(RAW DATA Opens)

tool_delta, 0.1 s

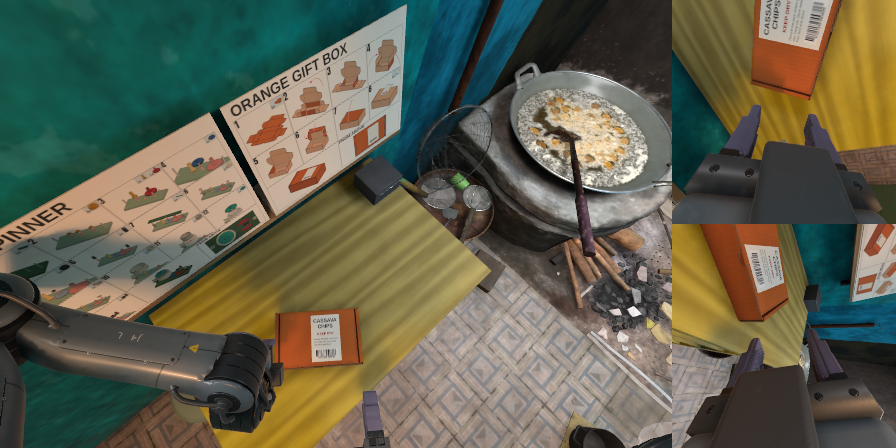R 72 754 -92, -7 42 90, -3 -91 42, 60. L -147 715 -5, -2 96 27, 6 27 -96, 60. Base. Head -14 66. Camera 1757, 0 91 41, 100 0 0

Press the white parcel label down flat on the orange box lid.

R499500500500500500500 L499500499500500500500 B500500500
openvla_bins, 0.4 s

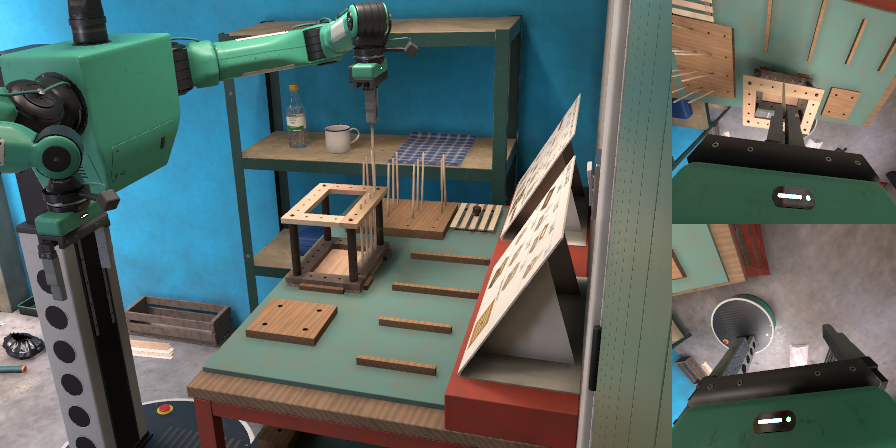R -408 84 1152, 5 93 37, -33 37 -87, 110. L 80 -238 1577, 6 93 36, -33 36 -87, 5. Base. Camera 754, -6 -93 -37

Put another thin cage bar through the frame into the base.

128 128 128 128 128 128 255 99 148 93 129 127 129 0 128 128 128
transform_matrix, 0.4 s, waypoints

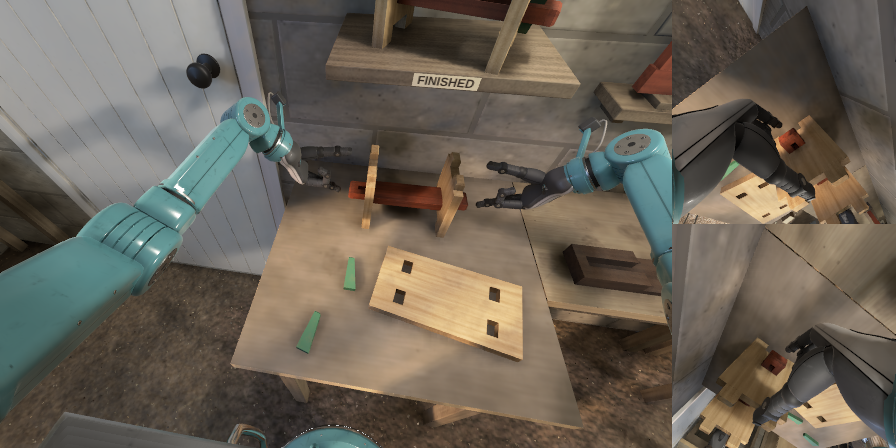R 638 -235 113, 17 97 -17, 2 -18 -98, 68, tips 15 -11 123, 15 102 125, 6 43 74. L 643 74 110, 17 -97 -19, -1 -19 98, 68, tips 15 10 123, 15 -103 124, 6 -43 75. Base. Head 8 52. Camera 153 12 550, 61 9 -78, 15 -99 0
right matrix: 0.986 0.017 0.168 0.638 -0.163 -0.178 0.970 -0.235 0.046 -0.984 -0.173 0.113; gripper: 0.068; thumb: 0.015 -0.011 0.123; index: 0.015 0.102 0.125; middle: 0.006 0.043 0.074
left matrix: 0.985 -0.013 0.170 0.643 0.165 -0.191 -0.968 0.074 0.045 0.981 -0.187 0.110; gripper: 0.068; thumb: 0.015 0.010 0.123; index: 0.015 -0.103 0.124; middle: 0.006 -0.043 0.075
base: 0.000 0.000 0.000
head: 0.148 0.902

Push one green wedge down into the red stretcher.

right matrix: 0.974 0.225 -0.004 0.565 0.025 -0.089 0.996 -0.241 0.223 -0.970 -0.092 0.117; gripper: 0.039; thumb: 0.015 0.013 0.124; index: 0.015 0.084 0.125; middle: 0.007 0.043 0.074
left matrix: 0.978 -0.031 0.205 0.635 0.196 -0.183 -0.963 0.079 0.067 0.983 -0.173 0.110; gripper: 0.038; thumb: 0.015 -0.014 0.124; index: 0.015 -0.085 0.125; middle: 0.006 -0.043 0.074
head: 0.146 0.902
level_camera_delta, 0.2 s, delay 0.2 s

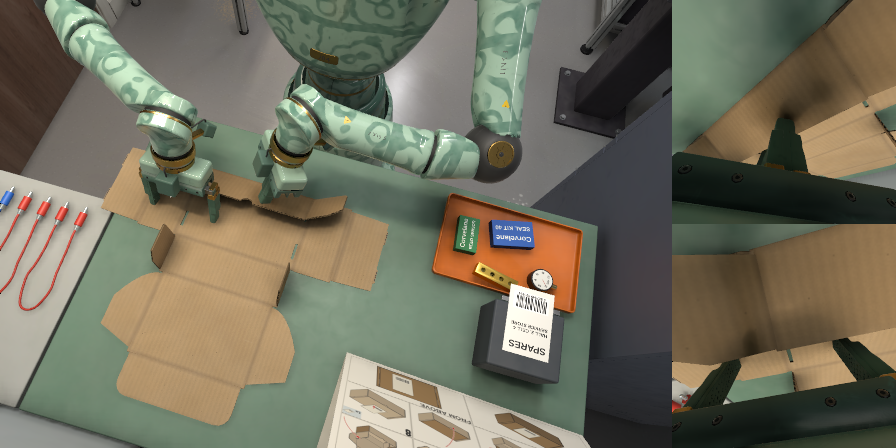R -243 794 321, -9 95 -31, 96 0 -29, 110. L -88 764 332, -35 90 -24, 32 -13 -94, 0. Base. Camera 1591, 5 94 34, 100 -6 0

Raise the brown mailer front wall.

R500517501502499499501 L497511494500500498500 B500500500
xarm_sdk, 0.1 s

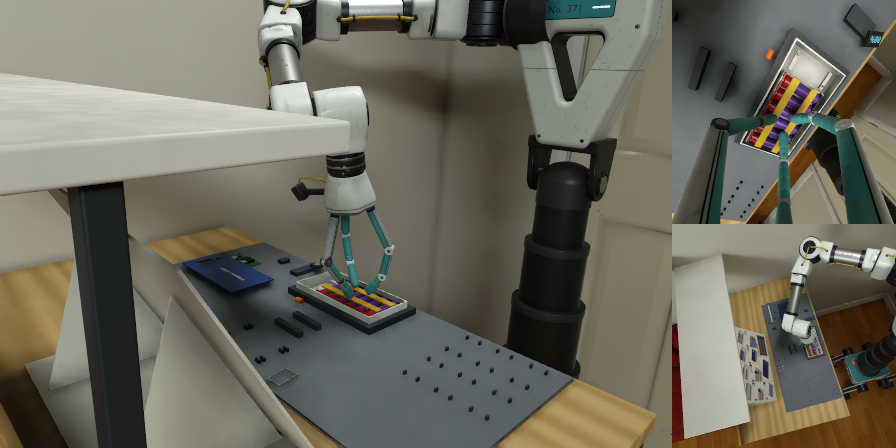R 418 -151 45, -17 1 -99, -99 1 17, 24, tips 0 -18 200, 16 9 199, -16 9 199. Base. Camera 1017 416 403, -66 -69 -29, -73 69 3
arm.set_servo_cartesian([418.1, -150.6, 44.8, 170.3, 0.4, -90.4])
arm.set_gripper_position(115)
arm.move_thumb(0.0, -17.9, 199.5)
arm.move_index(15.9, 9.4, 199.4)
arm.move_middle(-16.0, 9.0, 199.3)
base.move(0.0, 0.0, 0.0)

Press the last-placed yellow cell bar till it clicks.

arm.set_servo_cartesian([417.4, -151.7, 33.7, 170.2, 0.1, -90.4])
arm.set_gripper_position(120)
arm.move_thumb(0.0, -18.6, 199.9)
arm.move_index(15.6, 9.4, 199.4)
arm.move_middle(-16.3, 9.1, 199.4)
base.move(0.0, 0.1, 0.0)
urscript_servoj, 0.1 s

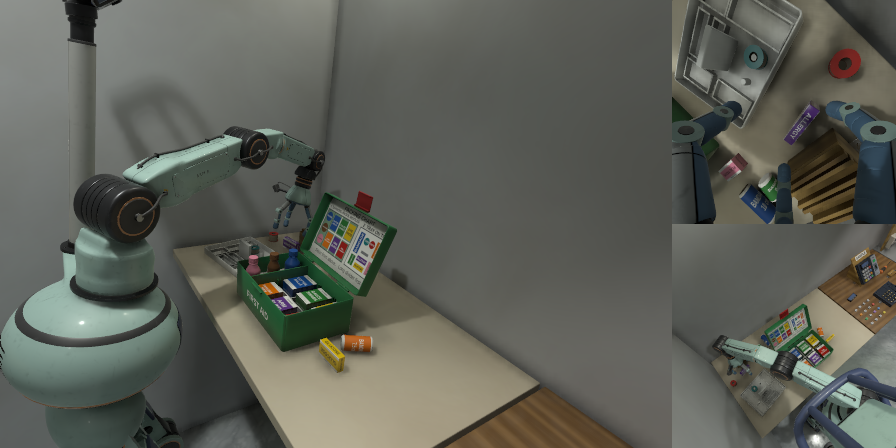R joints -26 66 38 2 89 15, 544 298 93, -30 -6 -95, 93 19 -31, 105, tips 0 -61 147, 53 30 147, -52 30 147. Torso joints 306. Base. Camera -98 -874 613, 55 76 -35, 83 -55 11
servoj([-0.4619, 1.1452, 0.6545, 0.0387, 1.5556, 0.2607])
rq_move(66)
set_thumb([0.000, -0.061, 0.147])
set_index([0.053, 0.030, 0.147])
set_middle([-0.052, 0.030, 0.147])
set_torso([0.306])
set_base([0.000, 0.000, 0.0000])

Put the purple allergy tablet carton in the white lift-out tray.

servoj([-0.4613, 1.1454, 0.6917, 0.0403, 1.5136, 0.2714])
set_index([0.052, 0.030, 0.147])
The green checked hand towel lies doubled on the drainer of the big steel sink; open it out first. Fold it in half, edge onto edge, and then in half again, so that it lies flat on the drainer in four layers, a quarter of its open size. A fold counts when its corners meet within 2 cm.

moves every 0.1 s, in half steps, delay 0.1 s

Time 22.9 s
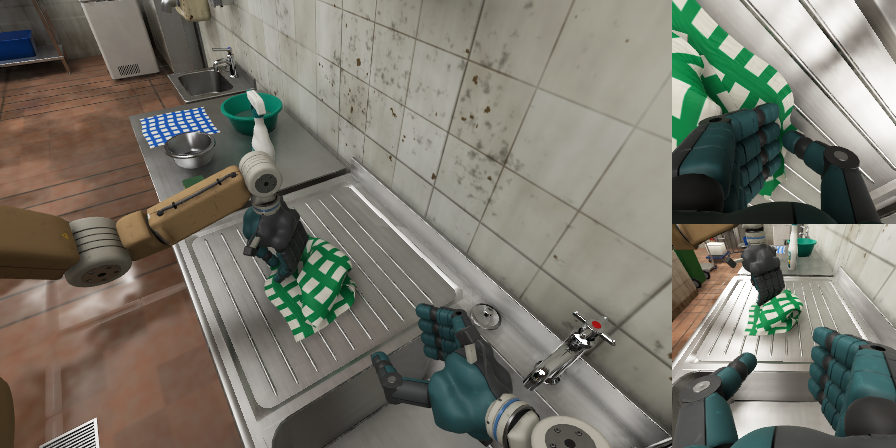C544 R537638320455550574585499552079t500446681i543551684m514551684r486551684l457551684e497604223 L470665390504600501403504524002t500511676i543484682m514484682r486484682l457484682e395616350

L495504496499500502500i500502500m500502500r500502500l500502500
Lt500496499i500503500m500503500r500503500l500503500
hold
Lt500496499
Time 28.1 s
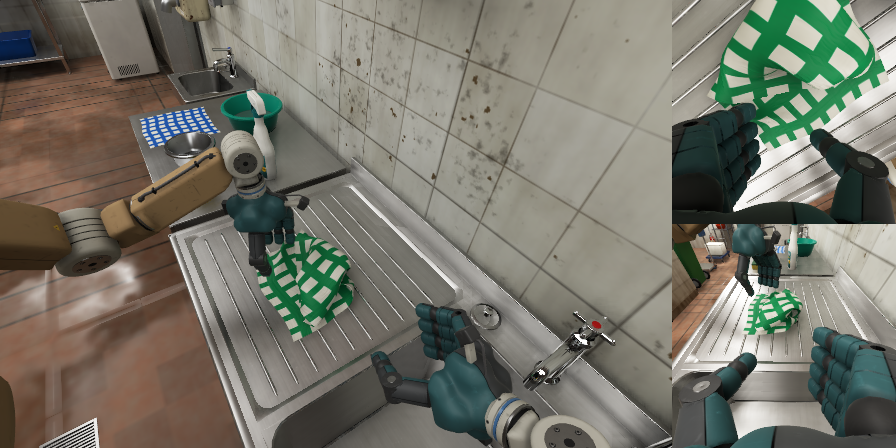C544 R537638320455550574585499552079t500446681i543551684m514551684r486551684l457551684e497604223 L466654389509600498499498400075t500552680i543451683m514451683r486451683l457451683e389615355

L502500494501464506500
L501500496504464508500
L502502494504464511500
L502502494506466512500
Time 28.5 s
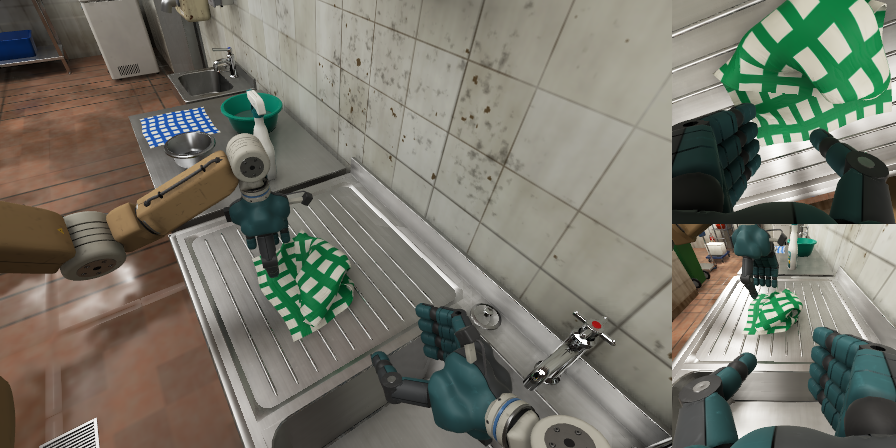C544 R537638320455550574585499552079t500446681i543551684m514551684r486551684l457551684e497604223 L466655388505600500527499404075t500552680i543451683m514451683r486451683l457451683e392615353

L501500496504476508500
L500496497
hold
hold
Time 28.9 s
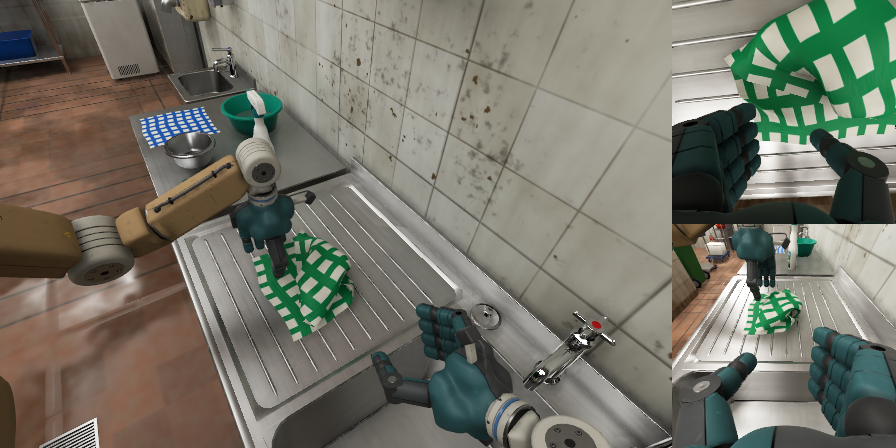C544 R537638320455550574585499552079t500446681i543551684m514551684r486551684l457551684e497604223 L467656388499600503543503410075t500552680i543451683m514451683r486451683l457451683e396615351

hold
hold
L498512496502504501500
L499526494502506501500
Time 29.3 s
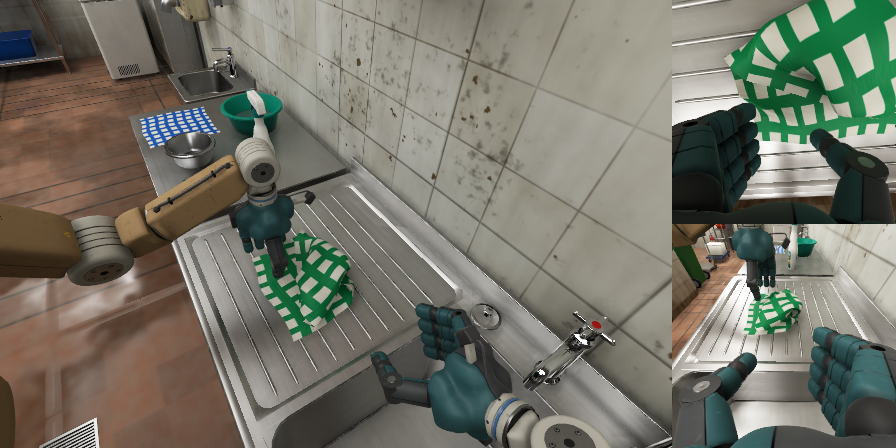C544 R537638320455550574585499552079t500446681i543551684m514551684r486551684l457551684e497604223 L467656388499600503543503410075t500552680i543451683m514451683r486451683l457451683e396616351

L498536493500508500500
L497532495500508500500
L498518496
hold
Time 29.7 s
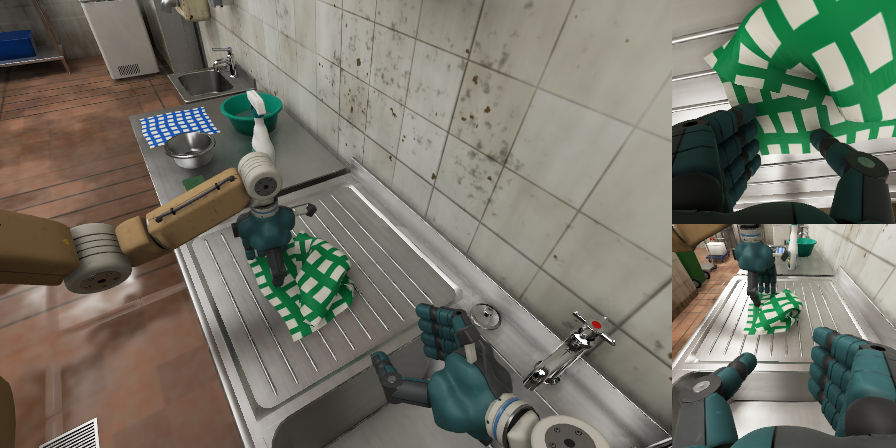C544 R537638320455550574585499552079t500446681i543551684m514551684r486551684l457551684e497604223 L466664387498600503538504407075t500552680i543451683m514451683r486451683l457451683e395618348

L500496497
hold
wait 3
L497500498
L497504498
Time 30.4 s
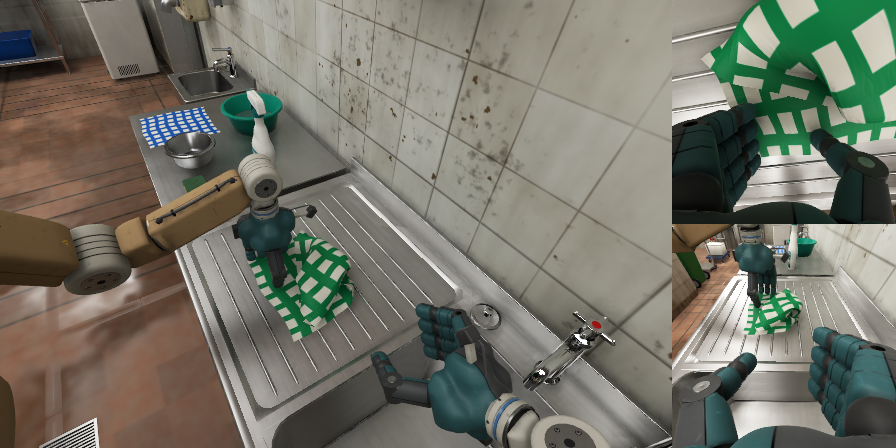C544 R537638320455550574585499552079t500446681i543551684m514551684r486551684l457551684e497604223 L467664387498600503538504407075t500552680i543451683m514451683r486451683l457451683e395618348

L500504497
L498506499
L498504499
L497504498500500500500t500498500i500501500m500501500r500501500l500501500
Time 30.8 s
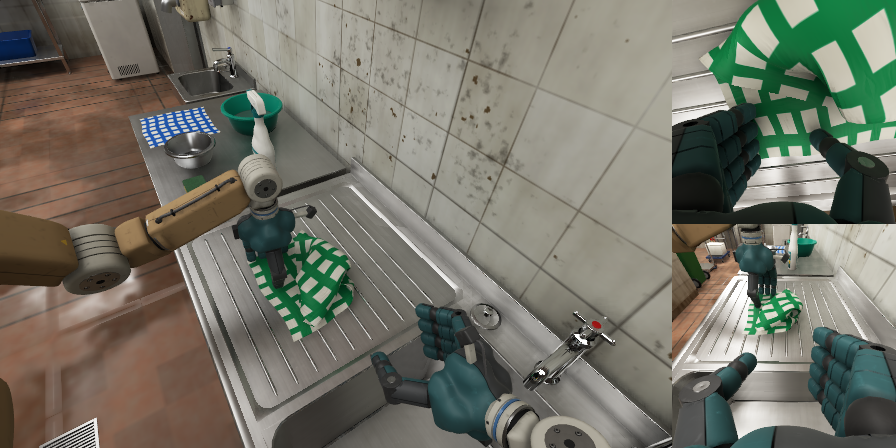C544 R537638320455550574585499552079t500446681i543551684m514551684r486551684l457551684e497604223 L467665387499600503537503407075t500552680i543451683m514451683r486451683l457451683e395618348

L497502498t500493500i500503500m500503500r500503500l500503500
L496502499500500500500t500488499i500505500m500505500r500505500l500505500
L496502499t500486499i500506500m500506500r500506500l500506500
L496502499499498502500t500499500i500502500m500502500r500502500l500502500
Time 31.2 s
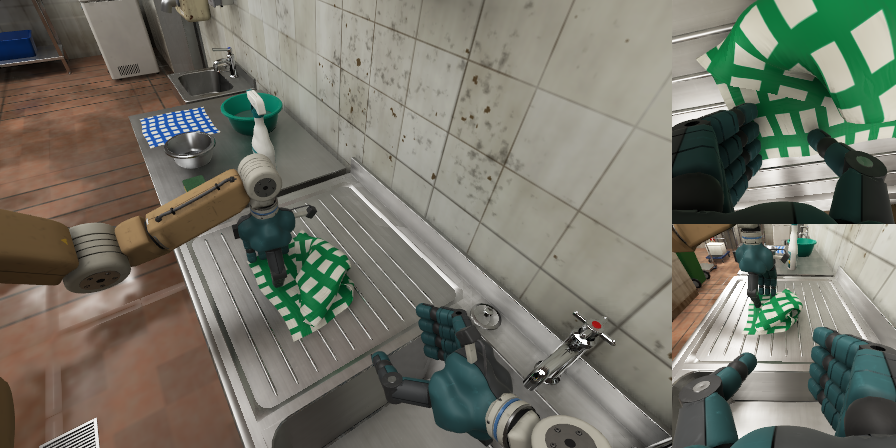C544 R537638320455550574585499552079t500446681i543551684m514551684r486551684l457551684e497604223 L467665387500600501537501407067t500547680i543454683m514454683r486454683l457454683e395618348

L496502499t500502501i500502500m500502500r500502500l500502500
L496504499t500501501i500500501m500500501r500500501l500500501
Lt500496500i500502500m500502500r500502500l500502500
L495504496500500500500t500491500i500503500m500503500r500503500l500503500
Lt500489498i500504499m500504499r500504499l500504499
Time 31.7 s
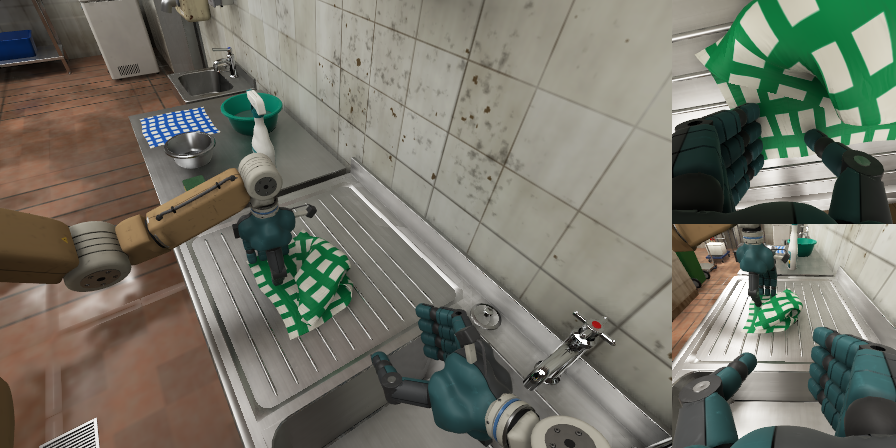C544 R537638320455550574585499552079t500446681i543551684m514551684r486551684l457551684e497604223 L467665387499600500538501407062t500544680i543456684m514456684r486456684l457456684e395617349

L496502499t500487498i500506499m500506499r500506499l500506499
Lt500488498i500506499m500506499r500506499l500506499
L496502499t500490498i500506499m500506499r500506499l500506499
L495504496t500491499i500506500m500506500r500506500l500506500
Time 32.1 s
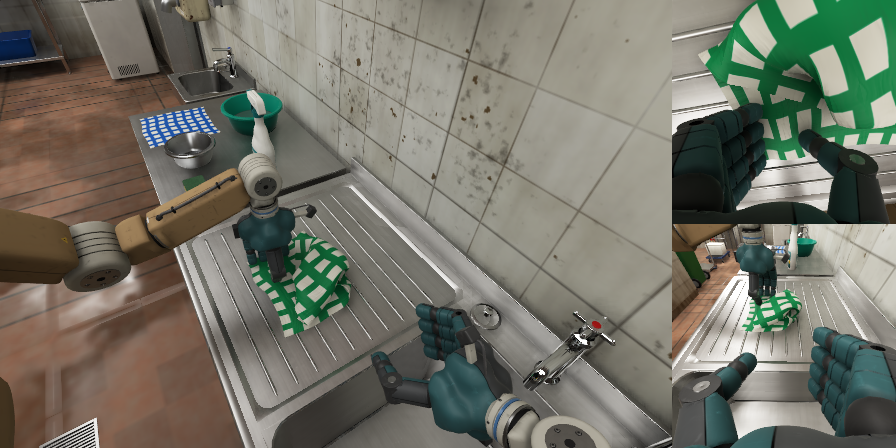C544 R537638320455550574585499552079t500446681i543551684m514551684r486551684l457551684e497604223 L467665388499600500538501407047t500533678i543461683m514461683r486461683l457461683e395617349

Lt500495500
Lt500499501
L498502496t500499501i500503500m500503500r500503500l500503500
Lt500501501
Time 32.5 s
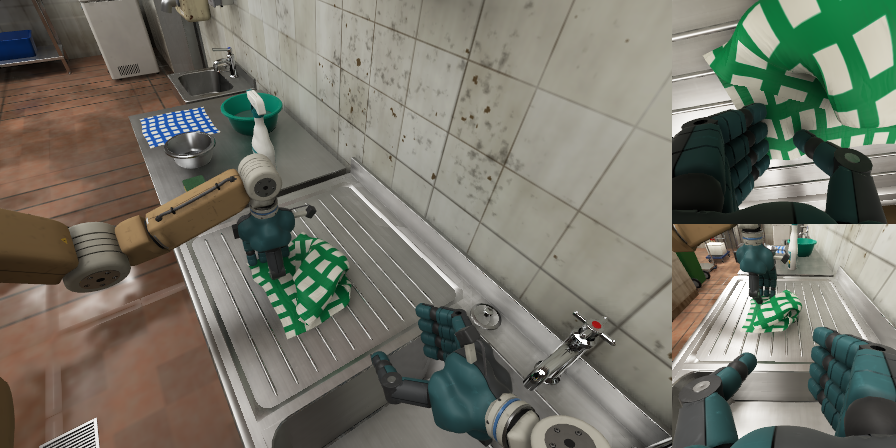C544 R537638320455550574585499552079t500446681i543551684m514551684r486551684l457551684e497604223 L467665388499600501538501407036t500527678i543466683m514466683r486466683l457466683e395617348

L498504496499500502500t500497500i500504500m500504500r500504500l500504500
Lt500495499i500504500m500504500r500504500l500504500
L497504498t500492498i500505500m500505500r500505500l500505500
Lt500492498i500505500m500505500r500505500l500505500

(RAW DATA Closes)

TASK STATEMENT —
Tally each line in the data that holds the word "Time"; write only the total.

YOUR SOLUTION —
12